Je ne savais pas que C’était Bruce Lee: Le Champion A défié une Personne au Hasard dans le Public —
Seulement 12 personnes dans ce public savaient qui était Bruce Lee.
Le champion de karaté sur la scène no.
Les organisateurs du tournoi ne l’ont pas fait.
Les juges ne l’ont pas fait.
500 spectateurs regardant la finale du Championnat International de Karaté n’ont pas reconnu le petit Chinois assis tranquillement au 14ème rang.

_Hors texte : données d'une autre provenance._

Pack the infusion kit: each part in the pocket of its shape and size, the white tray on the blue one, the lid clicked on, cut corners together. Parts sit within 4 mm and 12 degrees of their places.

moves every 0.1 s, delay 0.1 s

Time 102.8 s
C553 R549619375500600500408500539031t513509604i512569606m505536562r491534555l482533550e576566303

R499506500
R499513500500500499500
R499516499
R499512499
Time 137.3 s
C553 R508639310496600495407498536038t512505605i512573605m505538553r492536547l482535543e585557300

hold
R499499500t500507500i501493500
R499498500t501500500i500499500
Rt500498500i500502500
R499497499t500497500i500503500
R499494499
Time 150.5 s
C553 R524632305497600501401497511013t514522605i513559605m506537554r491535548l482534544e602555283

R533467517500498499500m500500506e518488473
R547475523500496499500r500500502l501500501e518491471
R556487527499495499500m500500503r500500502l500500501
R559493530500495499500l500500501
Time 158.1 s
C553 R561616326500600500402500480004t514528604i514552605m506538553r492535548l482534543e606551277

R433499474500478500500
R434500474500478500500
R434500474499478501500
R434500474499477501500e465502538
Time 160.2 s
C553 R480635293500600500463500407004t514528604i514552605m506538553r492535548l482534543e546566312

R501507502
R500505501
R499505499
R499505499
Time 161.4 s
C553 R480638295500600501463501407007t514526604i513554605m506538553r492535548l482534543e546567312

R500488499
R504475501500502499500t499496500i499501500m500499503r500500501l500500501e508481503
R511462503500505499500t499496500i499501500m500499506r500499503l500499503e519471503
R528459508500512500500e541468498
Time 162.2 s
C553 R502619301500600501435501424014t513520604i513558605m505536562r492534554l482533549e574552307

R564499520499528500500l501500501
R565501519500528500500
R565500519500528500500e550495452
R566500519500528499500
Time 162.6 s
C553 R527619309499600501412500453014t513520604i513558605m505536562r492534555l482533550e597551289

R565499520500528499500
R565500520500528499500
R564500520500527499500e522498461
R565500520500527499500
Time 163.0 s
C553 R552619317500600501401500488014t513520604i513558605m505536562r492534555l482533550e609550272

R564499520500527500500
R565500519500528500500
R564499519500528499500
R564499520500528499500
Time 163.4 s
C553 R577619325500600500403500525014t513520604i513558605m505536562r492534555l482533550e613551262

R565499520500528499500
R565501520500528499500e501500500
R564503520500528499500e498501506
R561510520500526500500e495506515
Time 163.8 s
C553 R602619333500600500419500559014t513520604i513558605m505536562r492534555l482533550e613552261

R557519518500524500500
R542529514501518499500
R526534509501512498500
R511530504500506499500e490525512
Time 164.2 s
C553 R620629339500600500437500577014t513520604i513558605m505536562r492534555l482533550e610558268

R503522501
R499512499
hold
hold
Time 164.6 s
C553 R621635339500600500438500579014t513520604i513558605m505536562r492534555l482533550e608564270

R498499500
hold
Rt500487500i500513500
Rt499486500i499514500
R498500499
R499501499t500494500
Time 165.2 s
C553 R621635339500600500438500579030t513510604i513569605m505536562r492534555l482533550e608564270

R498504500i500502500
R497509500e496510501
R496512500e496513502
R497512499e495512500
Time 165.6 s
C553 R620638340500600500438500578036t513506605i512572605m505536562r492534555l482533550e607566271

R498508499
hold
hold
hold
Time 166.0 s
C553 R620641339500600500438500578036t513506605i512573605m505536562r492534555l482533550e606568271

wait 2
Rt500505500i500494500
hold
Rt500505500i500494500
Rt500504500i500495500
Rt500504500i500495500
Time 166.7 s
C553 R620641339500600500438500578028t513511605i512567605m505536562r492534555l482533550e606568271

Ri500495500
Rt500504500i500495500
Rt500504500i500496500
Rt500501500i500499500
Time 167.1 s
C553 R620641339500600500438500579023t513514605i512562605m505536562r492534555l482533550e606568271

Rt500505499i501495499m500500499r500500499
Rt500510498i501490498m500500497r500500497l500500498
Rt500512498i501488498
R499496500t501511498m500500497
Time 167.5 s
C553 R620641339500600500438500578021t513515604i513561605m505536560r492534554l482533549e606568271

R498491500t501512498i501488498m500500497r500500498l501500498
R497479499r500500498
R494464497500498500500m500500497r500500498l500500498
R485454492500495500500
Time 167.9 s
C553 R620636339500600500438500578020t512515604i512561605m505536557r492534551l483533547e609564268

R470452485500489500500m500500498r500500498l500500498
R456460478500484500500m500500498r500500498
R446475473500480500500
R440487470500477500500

C’était sur le point de changer.
Dans les 8 minutes suivantes, l’arrogant champion de karaté apprendrait la leçon la plus humiliante de sa carrière.
Et tout le monde dans cet auditorium serait témoin de quelque chose dont ils parleraient pour le reste de leur vie.
C’est ce qui s’est réellement passé le 20 mars 1969.
C’est l’histoire qu’ils n’ont jamais oubliée.
Long Beach, Californie, Arène de Long Beach.
20 Mars 1969.
Samedi après-midi, 15 h 45
Les Championnats Internationaux de Karaté sont dans leurs dernières heures.
C’est le plus grand tournoi d’arts martiaux aux États-Unis.
Concurrents de 12 pays, 20 styles différents.
Shotokan, Goju Ryu, Ouate Ryu, Hyôkushin, Tang Sudo, Keno.
Tous les principaux systèmes de karaté sont représentés.
500 spectateurs remplissent l’arène.
Artistes martiaux, étudiants, enseignants, familles.
Tous ceux qui sont sérieux au sujet du karaté sont ici.
L’ambiance est électrique.
Ki crie écho.
Les juges appellent les points en japonais.
L’odeur de sueur et de lin emplit l’air.
Ce sont les Jeux Olympiques de karaté et les finales de la division des poids lourds sont sur le point de commencer.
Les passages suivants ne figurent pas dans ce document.